Grinding consumes nearly one-third of electricity in traditional mines. Thermodynamic solutions using transcritical carbon dioxide to fracture rock from within can reduce energy consumption by 55%. In bioleaching, North American pilot facilities use acidophilic microorganisms to treat tailings, achieving nickel recovery rates of 98% to 99%, avoiding the high capital costs and carbon footprint of conventional smelting.
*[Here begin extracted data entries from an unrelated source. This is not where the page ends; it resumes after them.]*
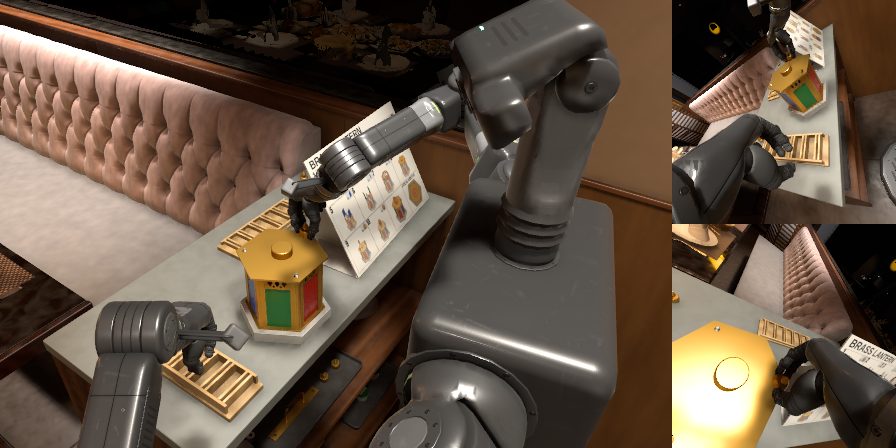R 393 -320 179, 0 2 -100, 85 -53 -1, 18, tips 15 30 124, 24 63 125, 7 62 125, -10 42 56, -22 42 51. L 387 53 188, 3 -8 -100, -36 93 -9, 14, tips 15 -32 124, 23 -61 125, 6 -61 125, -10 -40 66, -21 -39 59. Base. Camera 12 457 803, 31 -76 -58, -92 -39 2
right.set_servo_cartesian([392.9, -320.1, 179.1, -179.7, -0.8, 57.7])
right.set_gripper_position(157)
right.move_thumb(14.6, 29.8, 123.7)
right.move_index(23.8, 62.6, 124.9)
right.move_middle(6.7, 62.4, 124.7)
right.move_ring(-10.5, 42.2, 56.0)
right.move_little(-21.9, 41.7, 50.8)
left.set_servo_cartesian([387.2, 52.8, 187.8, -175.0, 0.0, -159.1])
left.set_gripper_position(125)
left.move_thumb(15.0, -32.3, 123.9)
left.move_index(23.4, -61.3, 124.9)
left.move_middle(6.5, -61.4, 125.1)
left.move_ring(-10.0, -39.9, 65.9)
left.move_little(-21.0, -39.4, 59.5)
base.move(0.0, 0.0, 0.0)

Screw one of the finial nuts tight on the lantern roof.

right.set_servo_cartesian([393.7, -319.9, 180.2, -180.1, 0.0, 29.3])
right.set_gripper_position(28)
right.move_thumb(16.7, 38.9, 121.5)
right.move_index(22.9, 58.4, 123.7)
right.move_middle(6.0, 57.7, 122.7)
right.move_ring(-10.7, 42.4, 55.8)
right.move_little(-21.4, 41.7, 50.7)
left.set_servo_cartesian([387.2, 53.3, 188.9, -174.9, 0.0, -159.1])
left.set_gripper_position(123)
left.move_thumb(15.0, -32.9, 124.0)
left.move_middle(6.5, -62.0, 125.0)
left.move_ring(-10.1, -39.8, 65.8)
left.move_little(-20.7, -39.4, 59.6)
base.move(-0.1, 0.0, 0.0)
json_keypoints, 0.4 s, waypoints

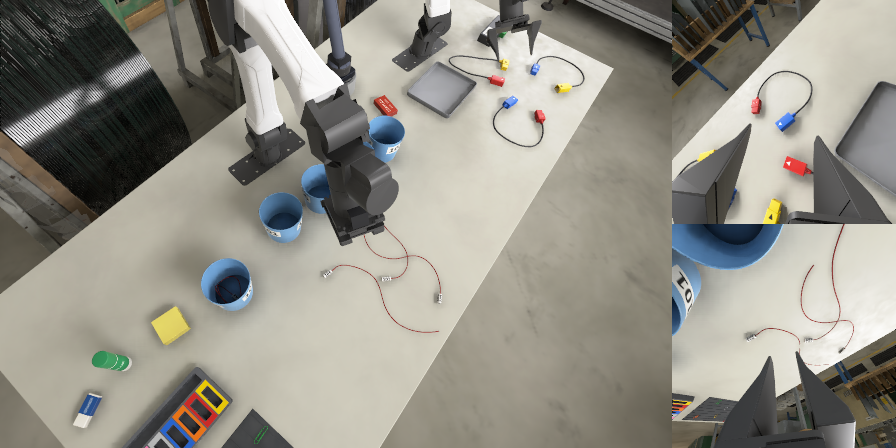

Geopolitical challenges remain severe. Asia, led by China, dominates the refining of 19 of the 20 critical minerals needed for global decarbonization, with China accounting for 91% of rare earth molecular separation capacity and 94% of global permanent magnet manufacturing. Recent export restrictions on processing technologies have forced the West to redesign supply chains.

Mining companies must overcome technological inertia and embrace operational disruptions. This is not only a profitable choice but also a corporate mission to ensure a sustainable supply of future industrial materials.